Motorista que devolveu R$ 131 milhões ao banco depois de receber dinheiro por engano perde recurso por recompensa; entenda o caso do ‘milionário por um dia’

Money Times ·

O motorista do Tocantins que devolveu um Pix de R$ 131 milhões depositado por engano em sua conta teve um recurso rejeitado pelo Tribunal de Justiça do Tocantins (TJTO).

Antônio Pereira do Nascimento , o “ milionário por um dia “, tentava reverter a decisão que dispensou o depoimento de testemunhas em sua ação contra o Bradesco .

Em 2024, Antônio entrou com um processo contra o banco e busca na Justiça uma compensação financeira bem generosa por sua boa fé.

Ele quer 10% do valor, ou R$ 13,1 milhões, além de R$ 150 mil por danos morais.

A defesa do motorista sustenta que a devolução espontânea do dinheiro abriria espaço para o pagamento de uma recompensa prevista nos artigos 1233 e 1234 do Código Civil .

A ação também pede indenização por danos morais , com base na tese de que o instituto da “descoberta de coisa alheia perdida” pode ser estendido a transferências bancárias feitas por engano, mesmo em ambiente digital.

Essa norma existe para incentivar a devolução de bens perdidos : a lei busca premiar quem age de boa-fé ao encontrar algo que não lhe pertence e tomar a iniciativa de devolver ao dono, reconhecendo o comportamento correto com uma possível recompensa.

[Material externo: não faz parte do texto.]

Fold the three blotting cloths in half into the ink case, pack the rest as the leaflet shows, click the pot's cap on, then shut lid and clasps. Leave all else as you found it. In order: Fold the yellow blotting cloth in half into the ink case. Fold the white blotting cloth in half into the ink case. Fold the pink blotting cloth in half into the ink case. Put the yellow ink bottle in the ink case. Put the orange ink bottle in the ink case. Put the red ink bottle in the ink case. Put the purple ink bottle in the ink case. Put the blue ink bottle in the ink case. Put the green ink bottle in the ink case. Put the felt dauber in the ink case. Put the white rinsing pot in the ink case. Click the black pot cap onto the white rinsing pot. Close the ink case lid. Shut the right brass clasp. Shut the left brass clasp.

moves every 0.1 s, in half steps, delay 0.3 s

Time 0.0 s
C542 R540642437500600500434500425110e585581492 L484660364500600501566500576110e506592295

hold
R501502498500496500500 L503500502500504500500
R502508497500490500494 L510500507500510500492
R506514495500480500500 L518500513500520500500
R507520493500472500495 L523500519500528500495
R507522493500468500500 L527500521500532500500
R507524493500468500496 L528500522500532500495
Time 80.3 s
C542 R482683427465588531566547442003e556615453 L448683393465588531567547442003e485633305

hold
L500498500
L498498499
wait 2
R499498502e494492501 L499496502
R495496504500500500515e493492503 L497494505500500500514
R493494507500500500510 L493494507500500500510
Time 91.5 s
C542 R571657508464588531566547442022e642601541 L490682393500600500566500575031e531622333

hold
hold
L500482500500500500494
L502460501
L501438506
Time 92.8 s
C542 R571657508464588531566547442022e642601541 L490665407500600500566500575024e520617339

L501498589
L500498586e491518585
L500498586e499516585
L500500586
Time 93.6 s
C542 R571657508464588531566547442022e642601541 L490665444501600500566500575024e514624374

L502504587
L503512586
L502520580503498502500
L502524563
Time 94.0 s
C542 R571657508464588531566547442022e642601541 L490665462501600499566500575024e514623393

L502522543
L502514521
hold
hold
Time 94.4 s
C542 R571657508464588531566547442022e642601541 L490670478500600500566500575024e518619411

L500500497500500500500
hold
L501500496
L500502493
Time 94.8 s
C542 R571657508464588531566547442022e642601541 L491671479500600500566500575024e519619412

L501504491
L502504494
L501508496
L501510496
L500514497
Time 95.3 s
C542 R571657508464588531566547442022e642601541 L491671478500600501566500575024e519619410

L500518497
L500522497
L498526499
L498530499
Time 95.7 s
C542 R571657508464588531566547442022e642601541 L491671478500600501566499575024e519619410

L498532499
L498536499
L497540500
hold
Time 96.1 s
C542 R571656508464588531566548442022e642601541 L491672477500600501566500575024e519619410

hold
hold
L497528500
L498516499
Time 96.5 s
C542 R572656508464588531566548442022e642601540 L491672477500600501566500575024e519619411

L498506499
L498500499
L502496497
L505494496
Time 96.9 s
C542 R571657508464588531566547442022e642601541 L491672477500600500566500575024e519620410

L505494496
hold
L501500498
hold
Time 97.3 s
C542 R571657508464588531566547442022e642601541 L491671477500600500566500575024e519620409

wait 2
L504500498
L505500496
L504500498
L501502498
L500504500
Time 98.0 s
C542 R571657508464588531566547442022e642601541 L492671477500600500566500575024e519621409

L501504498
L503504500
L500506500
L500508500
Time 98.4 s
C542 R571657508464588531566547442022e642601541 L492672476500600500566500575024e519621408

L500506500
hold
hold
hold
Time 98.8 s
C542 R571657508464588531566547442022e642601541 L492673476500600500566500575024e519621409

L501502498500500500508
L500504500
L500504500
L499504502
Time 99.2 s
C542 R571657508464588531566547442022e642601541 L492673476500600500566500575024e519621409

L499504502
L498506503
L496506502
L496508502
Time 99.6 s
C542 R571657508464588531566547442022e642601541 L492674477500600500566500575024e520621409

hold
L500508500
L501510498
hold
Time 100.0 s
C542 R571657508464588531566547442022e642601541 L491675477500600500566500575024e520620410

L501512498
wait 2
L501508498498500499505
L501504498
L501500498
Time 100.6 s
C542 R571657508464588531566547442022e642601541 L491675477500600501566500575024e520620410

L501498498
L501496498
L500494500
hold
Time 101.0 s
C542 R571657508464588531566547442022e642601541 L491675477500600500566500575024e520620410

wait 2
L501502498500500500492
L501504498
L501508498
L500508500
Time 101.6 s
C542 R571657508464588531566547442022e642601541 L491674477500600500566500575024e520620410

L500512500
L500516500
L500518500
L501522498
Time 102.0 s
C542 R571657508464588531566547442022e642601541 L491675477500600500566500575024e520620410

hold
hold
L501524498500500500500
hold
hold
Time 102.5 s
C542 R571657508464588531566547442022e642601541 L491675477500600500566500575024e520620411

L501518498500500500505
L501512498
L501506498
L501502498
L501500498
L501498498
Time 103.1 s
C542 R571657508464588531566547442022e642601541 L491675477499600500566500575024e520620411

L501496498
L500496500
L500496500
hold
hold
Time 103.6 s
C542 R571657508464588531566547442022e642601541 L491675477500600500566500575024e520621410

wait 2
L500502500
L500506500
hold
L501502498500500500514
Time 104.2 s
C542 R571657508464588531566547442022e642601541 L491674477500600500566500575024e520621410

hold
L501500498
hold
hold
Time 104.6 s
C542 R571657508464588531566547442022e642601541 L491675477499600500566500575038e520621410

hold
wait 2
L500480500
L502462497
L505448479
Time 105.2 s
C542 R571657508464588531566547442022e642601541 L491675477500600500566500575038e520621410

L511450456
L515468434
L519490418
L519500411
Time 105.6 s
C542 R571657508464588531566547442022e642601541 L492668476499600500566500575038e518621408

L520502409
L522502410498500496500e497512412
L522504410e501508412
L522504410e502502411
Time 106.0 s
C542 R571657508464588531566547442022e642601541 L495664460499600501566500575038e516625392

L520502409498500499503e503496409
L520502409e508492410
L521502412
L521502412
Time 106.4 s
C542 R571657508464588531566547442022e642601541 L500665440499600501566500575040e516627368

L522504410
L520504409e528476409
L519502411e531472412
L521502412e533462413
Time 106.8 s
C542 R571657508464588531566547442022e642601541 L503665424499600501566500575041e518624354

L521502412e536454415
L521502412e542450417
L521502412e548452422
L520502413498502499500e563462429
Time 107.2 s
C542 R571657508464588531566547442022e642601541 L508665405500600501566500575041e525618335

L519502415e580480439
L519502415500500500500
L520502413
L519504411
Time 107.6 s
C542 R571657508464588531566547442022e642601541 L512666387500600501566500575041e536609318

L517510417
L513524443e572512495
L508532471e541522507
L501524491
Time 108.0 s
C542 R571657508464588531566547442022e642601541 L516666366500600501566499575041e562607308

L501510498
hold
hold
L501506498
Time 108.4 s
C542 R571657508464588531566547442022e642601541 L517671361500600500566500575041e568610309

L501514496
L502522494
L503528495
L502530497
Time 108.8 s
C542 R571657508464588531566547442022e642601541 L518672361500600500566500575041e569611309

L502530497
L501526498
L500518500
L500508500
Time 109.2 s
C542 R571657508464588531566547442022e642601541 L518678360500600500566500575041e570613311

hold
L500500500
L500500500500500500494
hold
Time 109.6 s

Embora tenha devolvido os valores, Antônio afirma ter sido prejudicado pela cobrança de tarifas e encargos após sua conta ser migrada para uma categoria VIP.

Ele também alega ter sofrido pressão psicológica do gerente de uma agência da instituição financeira .

O julgamento do mérito do caso ainda não tem uma data definida.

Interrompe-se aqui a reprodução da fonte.